Agenda item


Presentation to be received from Joanne Drew, Director of Housing and Regeneration.


RECEIVED a presentation from Joanne Drew, Director of Housing and Regeneration (slides available on request), highlighting:


  The presentation aim was to help the Board understand the housing system, market and pathways in the borough, and the Council’s responsibilities including prevention of homelessness and management of Council housing.

  She also wanted to share the developing Housing Strategy and Homelessness Strategy for consultation and would welcome feedback and comments from stakeholders.

  The context was a national housing market in crisis, which played out in Enfield due to a low level of social housing and a higher percentage of private rented accommodation.
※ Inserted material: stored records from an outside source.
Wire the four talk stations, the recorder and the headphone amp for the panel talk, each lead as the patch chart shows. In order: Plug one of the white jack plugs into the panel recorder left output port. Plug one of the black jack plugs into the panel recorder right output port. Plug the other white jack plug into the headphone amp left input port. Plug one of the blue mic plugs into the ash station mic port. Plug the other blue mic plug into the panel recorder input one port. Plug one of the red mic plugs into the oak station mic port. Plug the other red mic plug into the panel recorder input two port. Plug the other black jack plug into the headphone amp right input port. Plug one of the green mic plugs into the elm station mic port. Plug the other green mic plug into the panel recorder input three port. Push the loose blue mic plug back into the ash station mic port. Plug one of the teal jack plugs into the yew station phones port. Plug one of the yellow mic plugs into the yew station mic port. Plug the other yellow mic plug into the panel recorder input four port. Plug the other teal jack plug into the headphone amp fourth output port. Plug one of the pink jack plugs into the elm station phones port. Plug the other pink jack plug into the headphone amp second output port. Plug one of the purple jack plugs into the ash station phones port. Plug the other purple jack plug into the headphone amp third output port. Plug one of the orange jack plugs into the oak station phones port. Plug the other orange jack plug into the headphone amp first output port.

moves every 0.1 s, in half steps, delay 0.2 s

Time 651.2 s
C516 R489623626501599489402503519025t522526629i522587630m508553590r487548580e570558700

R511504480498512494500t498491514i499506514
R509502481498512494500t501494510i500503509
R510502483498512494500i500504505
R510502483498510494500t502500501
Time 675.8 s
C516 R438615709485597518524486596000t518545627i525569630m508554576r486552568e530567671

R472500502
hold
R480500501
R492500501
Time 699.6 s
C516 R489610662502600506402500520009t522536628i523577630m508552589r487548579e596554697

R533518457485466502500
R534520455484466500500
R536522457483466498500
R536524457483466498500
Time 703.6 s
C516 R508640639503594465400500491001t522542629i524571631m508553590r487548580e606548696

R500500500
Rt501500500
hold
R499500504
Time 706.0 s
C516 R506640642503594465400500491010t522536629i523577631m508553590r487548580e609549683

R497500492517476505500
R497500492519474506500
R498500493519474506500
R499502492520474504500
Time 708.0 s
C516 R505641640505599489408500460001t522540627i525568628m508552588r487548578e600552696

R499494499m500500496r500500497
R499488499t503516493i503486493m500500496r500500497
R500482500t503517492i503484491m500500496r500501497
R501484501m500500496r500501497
There had also been a negative impact from welfare reform and changes to Local Housing Allowance.

  Enfield had the second highest number of residents in London in temporary accommodation. 77% of households in temporary accommodation were families.
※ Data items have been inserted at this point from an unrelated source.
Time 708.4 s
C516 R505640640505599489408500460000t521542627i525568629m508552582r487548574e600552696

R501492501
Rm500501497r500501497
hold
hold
  Rough sleeping had increased significantly.

  The Housing Strategy put the emphasis on growth and connected to the corporate plan. The priorities included more affordable homes for local people, Council housing, improvement in the quality and variety in private housing, regeneration, and quality homes for everyone.

  A Housing Test would be applied to everyone who wanted to provide housing in the borough, which would include health promotion. This meant designing homes that helped people to be smoke free, eat healthily, be physically active, and be emotionally well, and neighbourhoods that reduced social isolation and promoted physical activity.

  The Homelessness Strategy aimed to end homelessness in Enfield, to ensure that everyone had a safe, stable place to live, and to make homelessness prevention a priority. Residents would be supported to plan for their lifetime housing needs.

  A Homelessness Partnership Board would be launched to implement the strategy. The service would be delivered in communities. Partnership work would be strengthened and awareness raised of the Duty to Refer.

  There would be a 12-week consultation ending in September and final approval to be sought at Cabinet in November.


IN RESPONSE comments and questions were received, including:

1.    The Chair confirmed the Council’s determination to deliver improvements to the quality, supply and affordability of housing in the borough. This was also a big determinant of health outcomes.

2.    It was confirmed that Enfield was still a net importer of residents from other boroughs but there was now more collaborative work.

3.    It was advised that ‘affordability’ meant that nobody should spend more than 40% of their gross income on their housing costs. Tenures needed to reflect income profile.

4.    Arrivals from inner London boroughs often brought complex health and social issues and impacted on GP services.

5.    Issues of inappropriate accommodation and homelessness were stressed with reference to discharge of patients from hospital, and causes of health problems in the first place.

6.    Admission of mental health patients and potential for loss of tenancy had been a major problem, but was now being resolved more quickly. Also in respect of protection of accommodation, all hospitals had been reminded of legal obligations to notify the Housing Department of anyone whose accommodation was at risk.

7.    Housing for key workers should be a priority so that services could be effectively run.

8.    Young people also had concerns about affordable rent, and appropriate housing models such as co-living housing should be considered by providers.

9.    Getting the community involved, and sharing accommodation was highlighted. A Homeshare Scheme initiative was good for reducing social isolation and providing cheap rented accommodation. Further information would be provided to Board members via email.